At the end, the Times article unintentionally echoes St. Paul:
“Within the walls of the prison hospice, all the invisible boundaries of the world have fallen down. Black men give meal trays to [dying] white men with swastikas tattooed on their faces, Crips play cards with Bloods, and a terminal Latino with cirrhosis gets his hair cut by an Asian with whom he previously wouldn’t have peaceably shared a cellblock.”
The way God has chosen to heal the world is the church— that’s what we forget whenever we argue about the Church and Politics. We’re the nard that God has purchased at great cost to himself to lavish Christ upon the dying world. It’s not that grace— what God has done for us in Jesus Christ— makes what we do as Christians incidental or unimportant. It’s that what we do as Christians should be unintelligible— an expensive waste, even— if God has not raised Jesus Christ from the dead.
Well said and much wisdom in these words.

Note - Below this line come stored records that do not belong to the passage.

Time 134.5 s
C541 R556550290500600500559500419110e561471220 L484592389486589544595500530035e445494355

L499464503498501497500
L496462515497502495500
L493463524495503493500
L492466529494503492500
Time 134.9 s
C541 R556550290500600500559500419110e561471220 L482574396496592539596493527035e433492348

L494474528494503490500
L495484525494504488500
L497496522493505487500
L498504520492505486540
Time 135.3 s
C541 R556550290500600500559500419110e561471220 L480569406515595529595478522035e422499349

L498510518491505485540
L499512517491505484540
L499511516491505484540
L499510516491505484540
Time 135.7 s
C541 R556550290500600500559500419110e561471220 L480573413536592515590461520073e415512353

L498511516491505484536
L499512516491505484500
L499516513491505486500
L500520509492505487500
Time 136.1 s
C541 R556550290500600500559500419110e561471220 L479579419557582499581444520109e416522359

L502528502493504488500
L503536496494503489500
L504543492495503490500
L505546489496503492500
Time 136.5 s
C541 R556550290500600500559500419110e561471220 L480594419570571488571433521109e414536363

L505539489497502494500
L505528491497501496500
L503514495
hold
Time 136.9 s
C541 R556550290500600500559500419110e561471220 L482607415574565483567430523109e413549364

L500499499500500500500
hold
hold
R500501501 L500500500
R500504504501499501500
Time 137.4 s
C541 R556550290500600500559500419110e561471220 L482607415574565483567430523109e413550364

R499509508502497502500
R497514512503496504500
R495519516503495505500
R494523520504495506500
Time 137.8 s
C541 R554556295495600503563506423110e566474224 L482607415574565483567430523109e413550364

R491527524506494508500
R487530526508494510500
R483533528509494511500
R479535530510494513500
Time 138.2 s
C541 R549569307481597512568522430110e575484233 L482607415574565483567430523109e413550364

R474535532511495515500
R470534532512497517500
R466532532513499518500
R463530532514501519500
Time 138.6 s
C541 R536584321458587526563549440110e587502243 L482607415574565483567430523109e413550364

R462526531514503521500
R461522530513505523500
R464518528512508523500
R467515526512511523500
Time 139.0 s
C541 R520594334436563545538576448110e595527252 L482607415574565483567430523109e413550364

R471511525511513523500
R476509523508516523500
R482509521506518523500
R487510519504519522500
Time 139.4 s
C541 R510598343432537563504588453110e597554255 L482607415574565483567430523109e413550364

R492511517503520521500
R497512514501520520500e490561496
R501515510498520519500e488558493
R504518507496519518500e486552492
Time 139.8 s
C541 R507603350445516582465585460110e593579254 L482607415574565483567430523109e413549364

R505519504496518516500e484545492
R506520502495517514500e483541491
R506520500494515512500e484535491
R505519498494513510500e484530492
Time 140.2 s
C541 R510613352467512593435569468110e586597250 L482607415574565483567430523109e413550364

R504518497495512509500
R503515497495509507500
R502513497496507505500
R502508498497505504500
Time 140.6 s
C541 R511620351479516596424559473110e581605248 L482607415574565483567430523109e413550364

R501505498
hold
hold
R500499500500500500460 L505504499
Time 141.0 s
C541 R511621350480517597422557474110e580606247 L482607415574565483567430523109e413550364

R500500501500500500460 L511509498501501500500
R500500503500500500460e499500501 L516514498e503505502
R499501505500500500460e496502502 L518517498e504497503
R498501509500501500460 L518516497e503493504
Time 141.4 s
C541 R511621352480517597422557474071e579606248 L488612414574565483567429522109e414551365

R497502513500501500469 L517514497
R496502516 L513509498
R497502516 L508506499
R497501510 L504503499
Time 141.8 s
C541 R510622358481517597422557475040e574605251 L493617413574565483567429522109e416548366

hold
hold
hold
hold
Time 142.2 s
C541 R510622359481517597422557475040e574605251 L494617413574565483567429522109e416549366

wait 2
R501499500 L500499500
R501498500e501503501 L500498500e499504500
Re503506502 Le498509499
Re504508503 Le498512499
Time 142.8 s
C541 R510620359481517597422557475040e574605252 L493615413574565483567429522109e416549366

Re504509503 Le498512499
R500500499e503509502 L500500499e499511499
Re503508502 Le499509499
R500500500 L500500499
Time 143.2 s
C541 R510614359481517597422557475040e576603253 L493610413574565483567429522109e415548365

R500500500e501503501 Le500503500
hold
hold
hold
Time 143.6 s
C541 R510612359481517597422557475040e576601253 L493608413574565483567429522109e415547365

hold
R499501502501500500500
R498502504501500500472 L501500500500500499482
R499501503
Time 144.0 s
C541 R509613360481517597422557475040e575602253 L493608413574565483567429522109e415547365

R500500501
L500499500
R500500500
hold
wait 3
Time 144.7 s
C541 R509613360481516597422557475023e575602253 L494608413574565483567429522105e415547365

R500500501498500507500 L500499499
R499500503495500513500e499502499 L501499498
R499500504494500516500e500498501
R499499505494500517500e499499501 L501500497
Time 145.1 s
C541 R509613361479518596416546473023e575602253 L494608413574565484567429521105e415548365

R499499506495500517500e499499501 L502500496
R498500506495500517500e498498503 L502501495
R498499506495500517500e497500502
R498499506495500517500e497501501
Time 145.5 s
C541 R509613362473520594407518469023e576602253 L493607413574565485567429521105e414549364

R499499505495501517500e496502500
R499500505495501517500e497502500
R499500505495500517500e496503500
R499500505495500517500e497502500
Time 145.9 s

It does. But the work of the Body takes place through the vocations of the members. And we can't ignore the parallel overarching conversation in our current culture which seeks to silence people and drive them away from civic engagement because it is such a "nasty business" or to frighten then from the new heresy of "Christian nationalism." At a time when more people should feel encouraged to engage in civic life they hear (and perhaps mishear) that this is not how God is working in the world today. But he most certainly is. Wherever we are trying and failing to create truth, beauty, healing, and safety - and failing - God's left handed power is evident.